The Occidental Tourist

The insider’s guide to Ace Eat Serve in Uptown.
May 2013

Glazed pork spareribs and crispy beef are two of the other recognizable dishes. The pork, a stacked crosshatch of pink, meaty ribs, is sticky, sweet, and tender in precisely the right proportions. If you want some added heat, dip the ribs into the accompanying hot yellow mustard. The crispy beef, made from tender strips of flank steak flash-fried and tossed in a mixture of honey, tamari, ginger, and garlic, is more tame but equally satisfying. The crispy outer layer earns bonus points for texture.

Because part of the fun at Ace is trying things you may not have had before, sample the bao buns—sweet, squishy buns that have been stuffed with braised meats. Order them filled with short rib—this beef has been marinated overnight in Asian pears, sesame oil, sesame seeds, green onion, and chile paste, then braised, shredded, and brushed with hoisin sauce. Served with hot-sour kimchi and a side of pickled mustard seeds, the buns are seductive enough that you’ll immediately order another round for the table. (I have noticed, however, that the quality of the buns varies—sometimes they’re pillowy; other times they fall apart.) You might also try the banh mi, a Vietnamese sandwich made from a crispy French baguette spread with pâté and stacked with pickled vegetables and either chicken, pork belly, short rib, or char siu pork. This is no dainty sandwich, and like the rest of the menu, it’s best to share.

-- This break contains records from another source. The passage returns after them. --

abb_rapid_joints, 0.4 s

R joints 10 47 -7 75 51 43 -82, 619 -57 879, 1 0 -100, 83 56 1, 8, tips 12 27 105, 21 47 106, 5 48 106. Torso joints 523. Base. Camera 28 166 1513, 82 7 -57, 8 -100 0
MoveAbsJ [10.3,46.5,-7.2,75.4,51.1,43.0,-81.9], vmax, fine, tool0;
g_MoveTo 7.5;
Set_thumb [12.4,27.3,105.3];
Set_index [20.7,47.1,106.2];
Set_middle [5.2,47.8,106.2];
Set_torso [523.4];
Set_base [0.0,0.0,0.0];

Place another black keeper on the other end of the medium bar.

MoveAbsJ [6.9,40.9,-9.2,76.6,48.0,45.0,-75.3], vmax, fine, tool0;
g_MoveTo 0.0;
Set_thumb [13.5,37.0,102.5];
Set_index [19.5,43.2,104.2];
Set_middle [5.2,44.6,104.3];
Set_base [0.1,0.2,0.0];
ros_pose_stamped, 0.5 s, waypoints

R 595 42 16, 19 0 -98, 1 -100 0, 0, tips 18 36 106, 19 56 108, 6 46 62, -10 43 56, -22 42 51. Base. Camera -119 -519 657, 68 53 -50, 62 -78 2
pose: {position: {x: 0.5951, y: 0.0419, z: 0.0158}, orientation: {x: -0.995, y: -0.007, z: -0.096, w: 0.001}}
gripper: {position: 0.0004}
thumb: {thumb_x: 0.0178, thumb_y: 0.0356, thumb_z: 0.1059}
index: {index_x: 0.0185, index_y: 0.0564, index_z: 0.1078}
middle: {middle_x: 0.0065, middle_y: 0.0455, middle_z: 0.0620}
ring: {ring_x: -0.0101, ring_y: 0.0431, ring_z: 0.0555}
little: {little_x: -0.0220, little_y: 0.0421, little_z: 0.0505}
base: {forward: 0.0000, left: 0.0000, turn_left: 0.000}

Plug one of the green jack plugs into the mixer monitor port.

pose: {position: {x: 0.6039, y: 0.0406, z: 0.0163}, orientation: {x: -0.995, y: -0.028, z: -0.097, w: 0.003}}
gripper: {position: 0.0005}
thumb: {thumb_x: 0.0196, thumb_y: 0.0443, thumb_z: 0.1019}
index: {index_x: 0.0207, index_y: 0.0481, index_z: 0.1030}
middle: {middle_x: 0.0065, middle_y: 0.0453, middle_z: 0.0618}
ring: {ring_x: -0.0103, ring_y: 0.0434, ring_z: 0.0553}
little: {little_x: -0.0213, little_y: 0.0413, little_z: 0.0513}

As your guide, I have to be honest: Not every dish is worthy of a Facebook brag. The red curry beef is disappointing. The strips of flank steak are tender, but they drown in  a curry made overly salty from too much shrimp paste. The same is true of the chow fun, a noodle dish that, oddly, lacks many of the wide rice noodles most of us have come to expect (at least, it did the night I ordered it). Folks, I can adjust to the lack of noodles, but I can’t abide the cloying oyster sauce I tasted for hours after dinner.

A couple more gripes: While some of the dishes are heavy-handed, others suffer from a light touch. The papaya salad—often a crunchy sweet-tart blend of green papaya, Thai chiles, and peanuts—is mystifying in its blandness. The kale salad and chicken-and-basil dumpling were similarly lifeless and in need of lemon, soy…something.

Here’s my take: Because Biederman fills the executive chef shoes at both Ace and Steuben’s, the problems are likely caused by a lack of kitchen oversight. But don’t let the occasional misstep deter you from coming back. I mean, look around—there’s life and vibrancy here. To improve your odds of ordering something great, ask your servers for input. The enthusiastic waitstaff has been trained to put guests at ease.

We’ve come to the end of our tour, but before I let you go: Ace is ideal for budget-minded guests. Twenty bucks will get you a huge, steaming bowl of noodles and a cocktail. Sixty bucks will cover three filling small plates, two cocktails, and a too-big-to-finish slice of pineapple upside-down cake. Plus, there’s ping-pong before and after dinner.

Before we head out, one final thought: Americans often travel to Asia because it’s stimulating, inexpensive, and unlike anything they’re used to. For those very same reasons, Denver residents will likely come to Ace—in droves.